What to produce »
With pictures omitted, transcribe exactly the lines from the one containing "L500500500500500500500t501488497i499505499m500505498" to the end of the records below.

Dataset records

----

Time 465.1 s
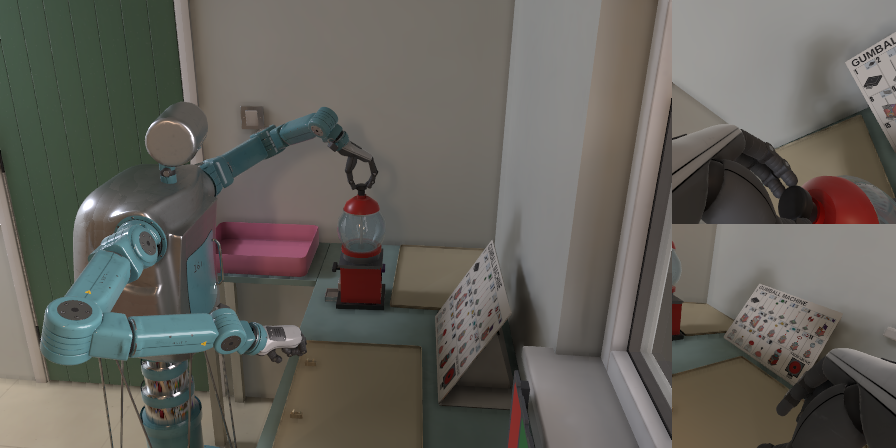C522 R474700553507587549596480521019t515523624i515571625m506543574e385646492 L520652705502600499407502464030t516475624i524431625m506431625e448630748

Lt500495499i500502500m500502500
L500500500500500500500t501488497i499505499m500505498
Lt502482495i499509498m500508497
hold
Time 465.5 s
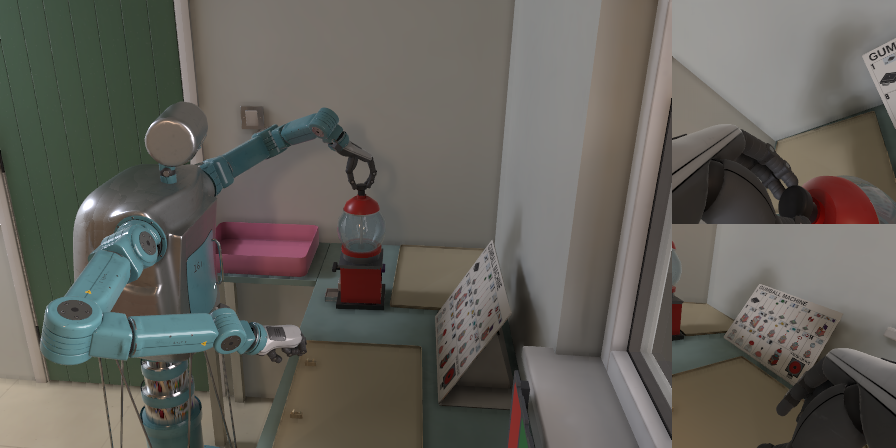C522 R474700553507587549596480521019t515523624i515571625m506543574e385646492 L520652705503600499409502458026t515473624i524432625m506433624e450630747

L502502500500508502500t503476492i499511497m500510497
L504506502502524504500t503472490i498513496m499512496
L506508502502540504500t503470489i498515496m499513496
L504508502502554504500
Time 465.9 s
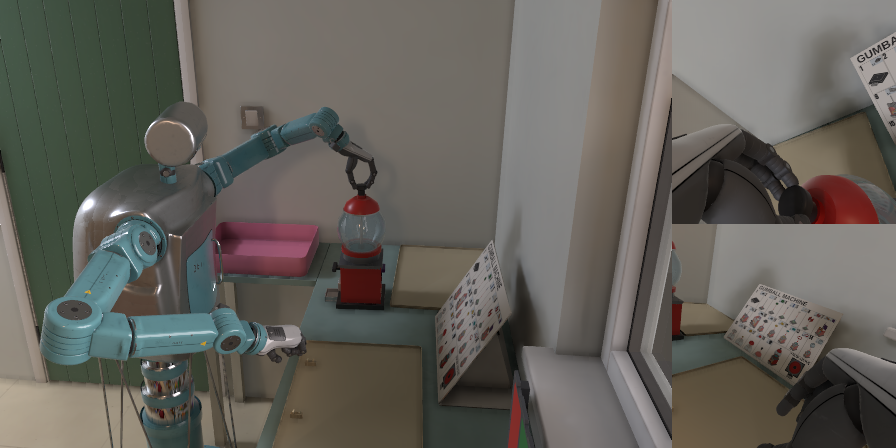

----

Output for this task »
L500500500500500500500t501488497i499505499m500505498
Lt502482495i499509498m500508497
hold
Time 465.5 s
C522 R474700553507587549596480521019t515523624i515571625m506543574e385646492 L520652705503600499409502458026t515473624i524432625m506433624e450630747

L502502500500508502500t503476492i499511497m500510497
L504506502502524504500t503472490i498513496m499512496
L506508502502540504500t503470489i498515496m499513496
L504508502502554504500
Time 465.9 s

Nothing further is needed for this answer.